Your dominant neurological side decides how you “map” people/animals you know within your psyche. You map “mother-child” – those to whom you feel an unconditional, nurturing relationship – to your non-dominant side.
New brain tissues are body tissues whose special biological programs are relayed through the cerebrum — either the cerebral medulla (for self-devaluation conflicts) or the cerebral cortex (for separation, motor, blood sugar, territorial, belonging, and similar “sense and respond” conflicts). New brain tissues respond to conflict by undergoing cell loss and/or functional loss during the active phase, then rebuilding — often to a greater size — during the healing phase.
The new mesoderm is the outer middle embryonic germ layer, giving rise to the body’s structural and connective tissues: the bulk of the mammalian body. New mesodermal tissues are relayed through the cerebral medulla and respond to self-devaluation conflicts by undergoing cell loss during the active phase and rebuilding to a permanently larger and stronger state during the healing phase.

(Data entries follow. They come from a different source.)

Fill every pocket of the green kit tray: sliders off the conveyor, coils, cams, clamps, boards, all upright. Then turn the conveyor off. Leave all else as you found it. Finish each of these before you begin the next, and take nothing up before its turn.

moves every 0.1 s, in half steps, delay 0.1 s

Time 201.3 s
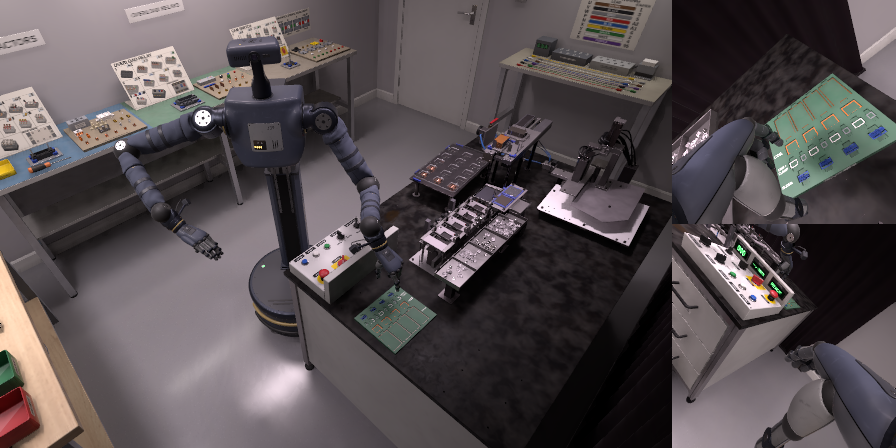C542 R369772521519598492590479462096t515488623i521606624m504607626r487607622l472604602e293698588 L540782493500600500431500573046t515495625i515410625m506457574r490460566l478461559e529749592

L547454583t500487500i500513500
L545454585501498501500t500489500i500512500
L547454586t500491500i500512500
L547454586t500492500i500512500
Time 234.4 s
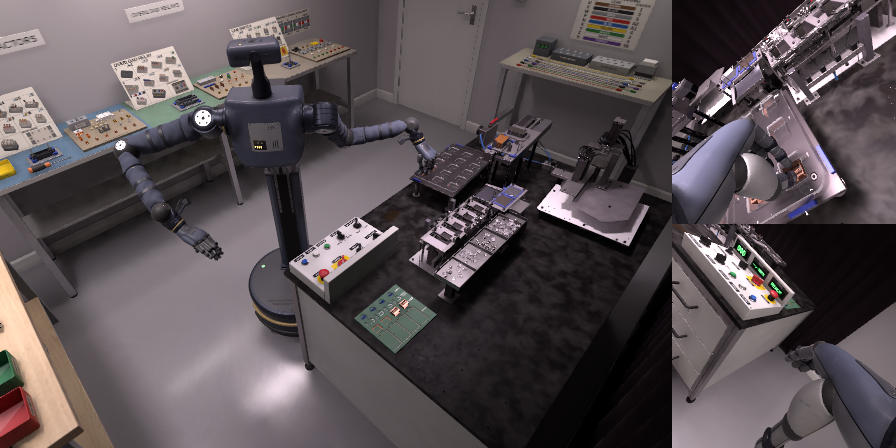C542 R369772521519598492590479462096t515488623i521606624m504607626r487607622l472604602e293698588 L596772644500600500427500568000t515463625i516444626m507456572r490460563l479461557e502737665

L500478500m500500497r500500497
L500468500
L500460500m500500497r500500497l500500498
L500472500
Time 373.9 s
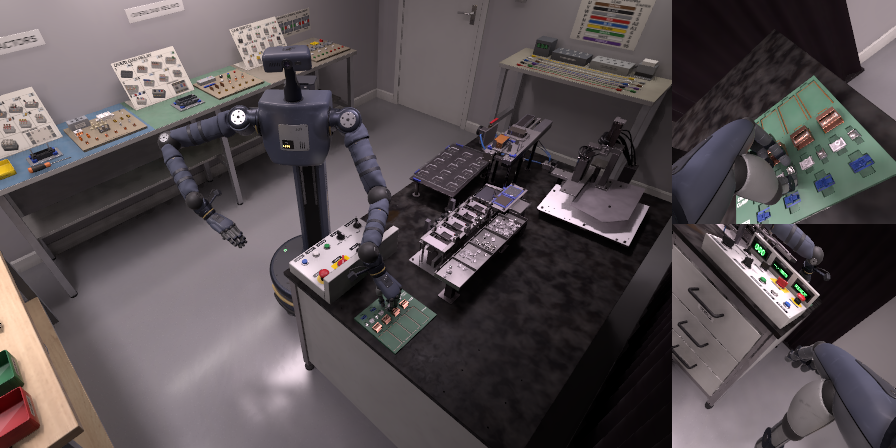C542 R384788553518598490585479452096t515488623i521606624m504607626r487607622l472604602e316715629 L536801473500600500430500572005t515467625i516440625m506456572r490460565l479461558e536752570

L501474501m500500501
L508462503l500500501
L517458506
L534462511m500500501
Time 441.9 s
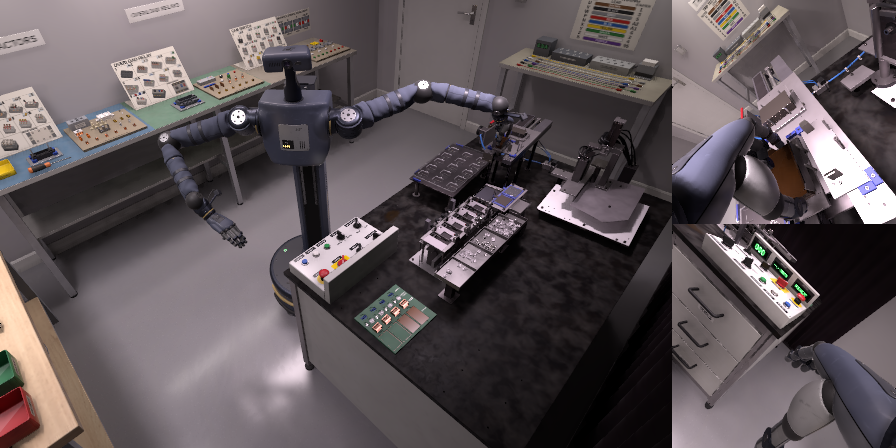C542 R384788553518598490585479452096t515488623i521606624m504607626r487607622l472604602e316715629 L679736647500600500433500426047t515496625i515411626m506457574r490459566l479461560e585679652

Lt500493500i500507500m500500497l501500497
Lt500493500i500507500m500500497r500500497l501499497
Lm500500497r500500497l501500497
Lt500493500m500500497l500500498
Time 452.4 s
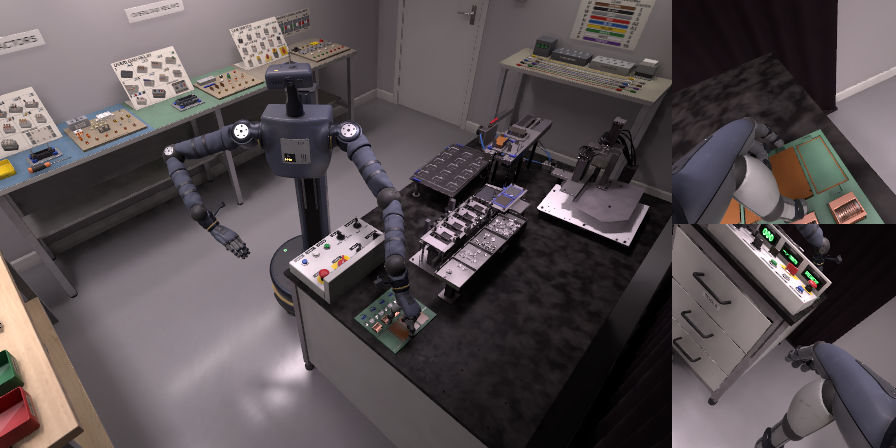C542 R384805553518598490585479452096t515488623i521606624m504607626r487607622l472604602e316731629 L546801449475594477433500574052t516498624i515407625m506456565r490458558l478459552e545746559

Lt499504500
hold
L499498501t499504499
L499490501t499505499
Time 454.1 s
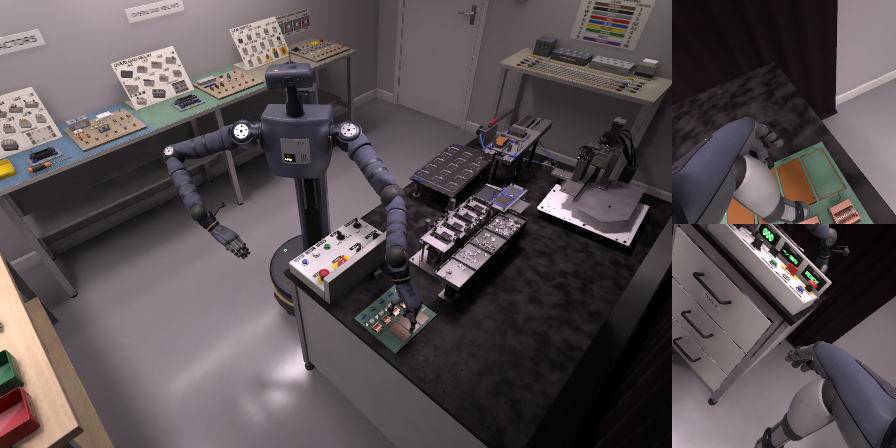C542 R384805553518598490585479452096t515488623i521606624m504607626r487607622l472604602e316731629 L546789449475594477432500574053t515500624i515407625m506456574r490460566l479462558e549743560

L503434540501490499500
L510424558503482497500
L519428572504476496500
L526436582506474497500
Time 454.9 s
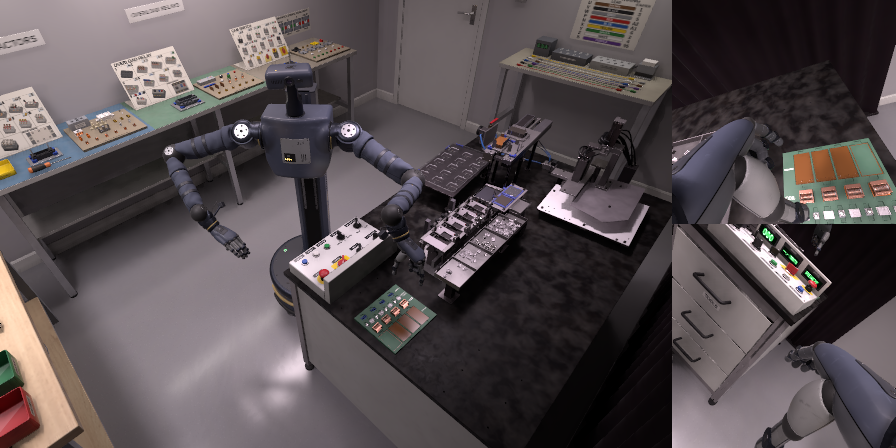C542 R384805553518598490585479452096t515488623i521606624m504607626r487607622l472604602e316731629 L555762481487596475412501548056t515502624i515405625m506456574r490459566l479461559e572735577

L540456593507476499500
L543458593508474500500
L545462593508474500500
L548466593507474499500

Old brain tissues are body tissues whose special biological programs are relayed through the brainstem (pons), the midbrain, and the cerebellum — the most evolutionarily ancient parts of the brain. These tissues respond to core survival conflicts by growing additional cells during the conflict-active phase, and breaking them down during the healing phase with the help of microbes.
The old mesoderm is the inner middle embryonic germ layer. Old mesodermal tissues are relayed through the cerebellum and respond to attack conflicts.
Your dominant neurological side decides how you “map” people/animals you know within your psyche. You map “partners” – those whom you perceive as colleagues, peers, or acquaintances: father, siblings, friends, competitors, sexual partners, coworkers, etc – to your dominant side.
The rule of weight describes how third and subsequent temporal-lobe conflicts relay once both temporal lobes are already active with territorial or feminine conflicts.
The temporal lobes are the cerebral-cortex regions through which feminine (belonging) conflicts and (masculine) territorial conflicts relay.
The Third Biological Law shows us that every special biological program has evolved in only one of four germ layers. This allows us to decipher conflict content based on which specific germ layer is manifesting symptoms.